Can you tell us a bit about your parents’ background? How did they influence your decision to pursue a career in science?
All of my family members are wheat and corn (crops) farmers. Growing up, I wasn’t into farm stuff at all, whereas my brother was really into it. I think, at some point, I rejected that. I could have done vegetable biology, but I chose to do something else.
What would you say is next for you, maybe 5 or 10 years down the road?
It’s not clear yet. I’m just going to enjoy my postdoc for the moment. I’ll maybe think about that next year. The question of whether I want to be a professor or work in industry, and whether I want to go back to France or stay here or go somewhere else, I don’t know.
What would you say are the differences between the US and France?
It’s a bit hard to say because my only experience in the US is Stanford, but it’s been perfect. Here, we have a lot of great tools with great people who will try to help you and give you advice and ideas.
Do you have any advice for people in your position, who are coming to the US for the first time to study genetics or may be considering pursuing a career in genetics?
Have a large pallet of skills, because I was lacking computational skills and that was necessary. Make yourself adroit.
Have good English. At some point, I had an issue with that.
You said you were learning Python Scripting and computational work. What classes are you taking?
I took Gavin’s genomics class (GENE211). I tried to follow Andrew Fire’s Python class (GENE218); I didn’t get to attend all of it, but I have all the papers.

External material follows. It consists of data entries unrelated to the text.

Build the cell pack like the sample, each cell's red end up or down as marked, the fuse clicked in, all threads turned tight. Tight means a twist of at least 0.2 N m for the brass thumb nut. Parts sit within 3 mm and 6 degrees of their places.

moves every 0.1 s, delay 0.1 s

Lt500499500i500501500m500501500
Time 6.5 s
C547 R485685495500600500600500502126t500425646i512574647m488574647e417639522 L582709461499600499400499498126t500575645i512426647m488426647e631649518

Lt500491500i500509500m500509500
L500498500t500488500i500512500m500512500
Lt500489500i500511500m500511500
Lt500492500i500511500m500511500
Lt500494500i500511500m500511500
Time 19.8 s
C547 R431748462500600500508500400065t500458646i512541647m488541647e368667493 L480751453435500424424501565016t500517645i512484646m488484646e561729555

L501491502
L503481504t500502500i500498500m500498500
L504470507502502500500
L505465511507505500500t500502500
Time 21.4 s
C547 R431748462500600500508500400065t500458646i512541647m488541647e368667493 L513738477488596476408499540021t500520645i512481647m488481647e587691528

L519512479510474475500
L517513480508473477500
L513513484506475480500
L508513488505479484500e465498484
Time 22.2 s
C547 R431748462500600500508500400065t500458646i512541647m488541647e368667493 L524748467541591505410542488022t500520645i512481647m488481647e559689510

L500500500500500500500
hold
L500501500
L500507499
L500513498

Has there been one person who has had the biggest impact on your career?
Can I say my wife? Because I was doing my undergrad study in another city and then I met my wife who was in Paris, so I decided to find a PhD lab there. I wasn’t sure I wanted to do a postdoc, but we thought we wanted to go to another country and experience something else. So, here we are.
My wife and I have been married 2 ½ years. We married in France, and we’re having a baby, due in February 2016.
[Update since fall 2015 interview: Lucas’ baby girl, Joséphine, was born on February 19, 2016. Congratulations to the new dad!]